Los muertos de Marta

Violeta Cruz, una de las voces narradoras de esta magistral novela, se dedica, además de escribir partes de la novela que leemos, a componer boleros y a disecar cadáveres.

En Sexto sueño, la más reciente novela de la escritora puertorriqueña Marta Aponte Alsina, Violeta Cruz, una de las voces narradoras de esta magistral novela, se dedica, además de escribir partes de la novela que leemos, a componer boleros y a disecar cadáveres. Es una mujer que, además de ser bolerista, endurece el tiempo con sus manos y recrea la memoria con las palabras. Y es que en cierto modo toda novela es un acopio de cadáveres que se convocan en la página escrita. Por tanto, el oficio de embalsamadora y el de novelista no quedan tan yuxtapuestos como pareciera.

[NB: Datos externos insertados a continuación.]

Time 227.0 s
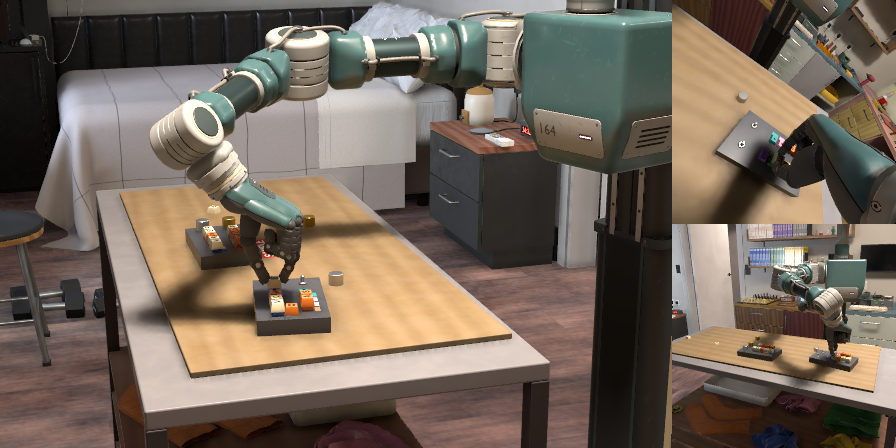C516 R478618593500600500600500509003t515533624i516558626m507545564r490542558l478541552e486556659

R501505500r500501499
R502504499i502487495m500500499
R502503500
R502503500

Esta novela celebra la muerte y los muertos —y un cadáver es un cadáver es un cadáver— como una inevitabilidad de la vida. Aquí todo caduca: los sueños, la realidad, el amor, el sexo, la vida y los actos. Persiste la inclinación a confundir las hazañas con las infamias, dice la autora. Los muertos de Marta tienen diversos registros, ya sean íntimos, públicos, sociales o políticos.

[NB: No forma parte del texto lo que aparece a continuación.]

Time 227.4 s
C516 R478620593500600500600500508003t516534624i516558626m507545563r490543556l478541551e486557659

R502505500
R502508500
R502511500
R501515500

La recuperación de un mundo perdido sólo puede traer desencanto, ha dicho Bataille. Y en estos tiempos históricos de inestabilidad e incertidumbre en Puerto Rico, sería casi necesario hacer una lectura política de esta genial obra de Aponte Alsina, aunque para algunos de mis contemporáneos ello constituya una práctica de mal gusto, tabú o ejercicio fútil de búsqueda fenomenológica. En todo caso, para Aponte Alsina, el comentario social y político no es ajeno ni nuevo, como tampoco vacila en situarse entre el espacio funéreo de la literatura puertorriqueña. "Qué importa", dice la narradora, "Todas las vidas en la última mirada", como toda literatura se transforma en la lectura.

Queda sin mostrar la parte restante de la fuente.